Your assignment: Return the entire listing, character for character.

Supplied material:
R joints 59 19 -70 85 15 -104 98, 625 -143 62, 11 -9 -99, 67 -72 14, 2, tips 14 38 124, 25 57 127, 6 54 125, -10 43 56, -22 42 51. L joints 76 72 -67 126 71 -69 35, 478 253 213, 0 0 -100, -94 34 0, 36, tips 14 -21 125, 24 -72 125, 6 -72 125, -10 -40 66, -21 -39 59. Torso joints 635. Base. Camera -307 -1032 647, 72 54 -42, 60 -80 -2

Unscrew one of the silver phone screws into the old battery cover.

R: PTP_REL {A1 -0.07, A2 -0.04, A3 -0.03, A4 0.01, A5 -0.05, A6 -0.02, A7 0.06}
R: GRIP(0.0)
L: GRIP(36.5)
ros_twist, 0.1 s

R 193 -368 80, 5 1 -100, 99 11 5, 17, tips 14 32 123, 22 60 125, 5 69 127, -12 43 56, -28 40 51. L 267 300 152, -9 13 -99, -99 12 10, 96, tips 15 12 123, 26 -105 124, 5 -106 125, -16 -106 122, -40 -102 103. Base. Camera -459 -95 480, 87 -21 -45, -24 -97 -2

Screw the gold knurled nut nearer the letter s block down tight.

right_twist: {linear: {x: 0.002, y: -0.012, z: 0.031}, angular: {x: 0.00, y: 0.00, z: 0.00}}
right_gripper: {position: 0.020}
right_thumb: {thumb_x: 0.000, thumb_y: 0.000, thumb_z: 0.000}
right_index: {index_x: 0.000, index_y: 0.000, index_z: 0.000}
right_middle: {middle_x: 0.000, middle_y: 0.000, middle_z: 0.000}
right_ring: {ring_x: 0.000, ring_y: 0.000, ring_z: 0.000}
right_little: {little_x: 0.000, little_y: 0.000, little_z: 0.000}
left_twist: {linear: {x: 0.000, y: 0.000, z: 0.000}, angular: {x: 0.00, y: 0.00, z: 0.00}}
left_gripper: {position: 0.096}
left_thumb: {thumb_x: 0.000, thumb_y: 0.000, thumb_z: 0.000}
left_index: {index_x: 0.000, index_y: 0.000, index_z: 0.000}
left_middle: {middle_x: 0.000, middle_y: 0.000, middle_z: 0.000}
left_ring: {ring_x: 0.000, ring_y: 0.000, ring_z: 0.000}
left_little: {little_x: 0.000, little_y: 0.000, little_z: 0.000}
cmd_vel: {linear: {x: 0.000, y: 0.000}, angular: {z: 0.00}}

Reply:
R joints 59 19 -70 85 15 -104 98, 625 -143 62, 11 -9 -99, 67 -72 14, 2, tips 14 38 124, 25 57 127, 6 54 125, -10 43 56, -22 42 51. L joints 76 72 -67 126 71 -69 35, 478 253 213, 0 0 -100, -94 34 0, 36, tips 14 -21 125, 24 -72 125, 6 -72 125, -10 -40 66, -21 -39 59. Torso joints 635. Base. Camera -307 -1032 647, 72 54 -42, 60 -80 -2

Unscrew one of the silver phone screws into the old battery cover.

R: PTP_REL {A1 -0.07, A2 -0.04, A3 -0.03, A4 0.01, A5 -0.05, A6 -0.02, A7 0.06}
R: GRIP(0.0)
L: GRIP(36.5)
ros_twist, 0.1 s

R 193 -368 80, 5 1 -100, 99 11 5, 17, tips 14 32 123, 22 60 125, 5 69 127, -12 43 56, -28 40 51. L 267 300 152, -9 13 -99, -99 12 10, 96, tips 15 12 123, 26 -105 124, 5 -106 125, -16 -106 122, -40 -102 103. Base. Camera -459 -95 480, 87 -21 -45, -24 -97 -2

Screw the gold knurled nut nearer the letter s block down tight.

right_twist: {linear: {x: 0.002, y: -0.012, z: 0.031}, angular: {x: 0.00, y: 0.00, z: 0.00}}
right_gripper: {position: 0.020}
right_thumb: {thumb_x: 0.000, thumb_y: 0.000, thumb_z: 0.000}
right_index: {index_x: 0.000, index_y: 0.000, index_z: 0.000}
right_middle: {middle_x: 0.000, middle_y: 0.000, middle_z: 0.000}
right_ring: {ring_x: 0.000, ring_y: 0.000, ring_z: 0.000}
right_little: {little_x: 0.000, little_y: 0.000, little_z: 0.000}
left_twist: {linear: {x: 0.000, y: 0.000, z: 0.000}, angular: {x: 0.00, y: 0.00, z: 0.00}}
left_gripper: {position: 0.096}
left_thumb: {thumb_x: 0.000, thumb_y: 0.000, thumb_z: 0.000}
left_index: {index_x: 0.000, index_y: 0.000, index_z: 0.000}
left_middle: {middle_x: 0.000, middle_y: 0.000, middle_z: 0.000}
left_ring: {ring_x: 0.000, ring_y: 0.000, ring_z: 0.000}
left_little: {little_x: 0.000, little_y: 0.000, little_z: 0.000}
cmd_vel: {linear: {x: 0.000, y: 0.000}, angular: {z: 0.00}}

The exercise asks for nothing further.